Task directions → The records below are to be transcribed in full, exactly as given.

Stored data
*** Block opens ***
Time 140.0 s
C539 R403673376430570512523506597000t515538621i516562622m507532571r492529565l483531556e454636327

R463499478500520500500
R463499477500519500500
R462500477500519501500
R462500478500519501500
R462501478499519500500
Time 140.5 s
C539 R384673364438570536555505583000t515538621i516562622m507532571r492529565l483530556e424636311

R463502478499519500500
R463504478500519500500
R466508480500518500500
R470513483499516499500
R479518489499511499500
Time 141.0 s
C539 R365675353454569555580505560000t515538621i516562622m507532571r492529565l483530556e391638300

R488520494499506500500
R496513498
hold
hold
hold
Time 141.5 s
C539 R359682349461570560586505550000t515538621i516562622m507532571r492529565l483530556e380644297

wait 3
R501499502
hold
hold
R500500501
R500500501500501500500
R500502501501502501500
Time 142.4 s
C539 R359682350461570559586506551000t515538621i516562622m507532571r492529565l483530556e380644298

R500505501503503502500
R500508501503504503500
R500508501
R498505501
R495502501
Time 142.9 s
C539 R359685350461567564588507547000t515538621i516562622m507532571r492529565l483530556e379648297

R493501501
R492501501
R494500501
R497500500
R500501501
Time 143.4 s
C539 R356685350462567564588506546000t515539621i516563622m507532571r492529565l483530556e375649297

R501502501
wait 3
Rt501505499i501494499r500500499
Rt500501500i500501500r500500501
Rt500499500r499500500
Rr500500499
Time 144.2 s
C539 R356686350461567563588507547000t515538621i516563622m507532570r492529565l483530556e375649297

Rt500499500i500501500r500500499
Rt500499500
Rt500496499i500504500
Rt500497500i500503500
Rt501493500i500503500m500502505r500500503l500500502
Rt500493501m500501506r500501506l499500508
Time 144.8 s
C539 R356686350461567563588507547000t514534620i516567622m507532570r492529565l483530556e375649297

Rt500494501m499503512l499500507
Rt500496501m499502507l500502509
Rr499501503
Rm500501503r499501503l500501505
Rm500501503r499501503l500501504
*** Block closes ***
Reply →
Time 140.0 s
C539 R403673376430570512523506597000t515538621i516562622m507532571r492529565l483531556e454636327

R463499478500520500500
R463499477500519500500
R462500477500519501500
R462500478500519501500
R462501478499519500500
Time 140.5 s
C539 R384673364438570536555505583000t515538621i516562622m507532571r492529565l483530556e424636311

R463502478499519500500
R463504478500519500500
R466508480500518500500
R470513483499516499500
R479518489499511499500
Time 141.0 s
C539 R365675353454569555580505560000t515538621i516562622m507532571r492529565l483530556e391638300

R488520494499506500500
R496513498
hold
hold
hold
Time 141.5 s
C539 R359682349461570560586505550000t515538621i516562622m507532571r492529565l483530556e380644297

wait 3
R501499502
hold
hold
R500500501
R500500501500501500500
R500502501501502501500
Time 142.4 s
C539 R359682350461570559586506551000t515538621i516562622m507532571r492529565l483530556e380644298

R500505501503503502500
R500508501503504503500
R500508501
R498505501
R495502501
Time 142.9 s
C539 R359685350461567564588507547000t515538621i516562622m507532571r492529565l483530556e379648297

R493501501
R492501501
R494500501
R497500500
R500501501
Time 143.4 s
C539 R356685350462567564588506546000t515539621i516563622m507532571r492529565l483530556e375649297

R501502501
wait 3
Rt501505499i501494499r500500499
Rt500501500i500501500r500500501
Rt500499500r499500500
Rr500500499
Time 144.2 s
C539 R356686350461567563588507547000t515538621i516563622m507532570r492529565l483530556e375649297

Rt500499500i500501500r500500499
Rt500499500
Rt500496499i500504500
Rt500497500i500503500
Rt501493500i500503500m500502505r500500503l500500502
Rt500493501m500501506r500501506l499500508
Time 144.8 s
C539 R356686350461567563588507547000t514534620i516567622m507532570r492529565l483530556e375649297

Rt500494501m499503512l499500507
Rt500496501m499502507l500502509
Rr499501503
Rm500501503r499501503l500501505
Rm500501503r499501503l500501504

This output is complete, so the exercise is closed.